Sim, podemos aceitar o nervosismo francês, perante os últimos e terríveis acontecimentos. Custa-me porém aceitar que a França ceda a esta tentação medíocre e claramente discutível. Como poderemos, sociedade ocidental, depois reclamar os valores básicos e intrínsecos da nossa cultura e desbragar fervorosamente os princípios da democracia, se nos enovelarmos no paradoxo?
Depois de em 2011, o governo francês ter banido o uso do niqab e de burkas em espaços públicos (então e os chador, al-amira, hiyab, shayla e já agora, porque não [também usados por homens] as djellabas) são já sete os “mayors” – em claro posicionamento político para as eleições de 2017 – que proibiram a utilização dos burkinis, nas suas áreas de influência administrativa. Os estúrdios argumentos vão desde “não é higiénico nadar todo vestido” ou “usar burkini ameaça a ordem e tranquilidade públicas” ou ainda “ (o burkini é proibido) porque significa uma relação direta com movimentos terroristas que estão em guerra connosco”.
Em nome da diversidade, multiculturalismo e autodeterminação religiosa, outros países, como o Canadá, Espanha, Itália pronunciaram-se negativamente à proibição. Em sentido inverso, França preferiu demonstrar a atual fragilidade, de um dos mais importantes pilares da sua refundação recente: a Liberdade, considerada ameaçada pela diferença, mas também aquela que se resume às opções indumentárias das mulheres.

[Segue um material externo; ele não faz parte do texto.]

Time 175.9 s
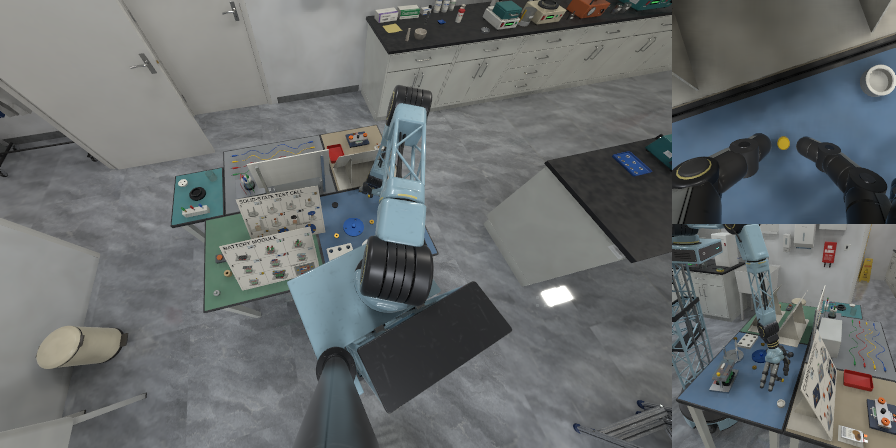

O bikini sofreu idêntico destino, no passado. Nos anos 50, foi proibido em Portugal, Espanha, Austrália, Itália e muitos Estados dos EUA. Sabemos, através de uma breve mirada pela História, que as conotações religiosas e sociais às várias indumentárias são isso mesmo – opiniões necessariamente dessincronizadas.
Importa relembrar que o uso do véu é anterior ao islamismo e mesmo ao cristianismo. É usado desde a Antiguidade, correspondendo, no entanto, as várias cores, a diferenças de significado. Não deixando de ser um assunto privado, é pontualmente utilizado como marca política, restritiva da liberdade fundamental das mulheres, o que evidentemente merece ser tratado com acuidade.
Incendiar a sociedade francesa com esta questão é, no entanto, absurdo e contraproducente. França promove ativamente o apartheid cultural, prova maior se atentarmos nas estigmatizadas e marginalizadas comunidades muçulmanas, algumas, apesar de tudo, povoadas por muçulmanos moderados, agora perniciosamente instigados.
Perceber que há uma diferença entre um fato de banho com capuz e uma mochila terrorista.
Deixo-vos a “vexata quaestio”: Onde cabe, nos nossos dias, a diversidade, no pressuposto Liberdade-Igualdade-Fraternidade?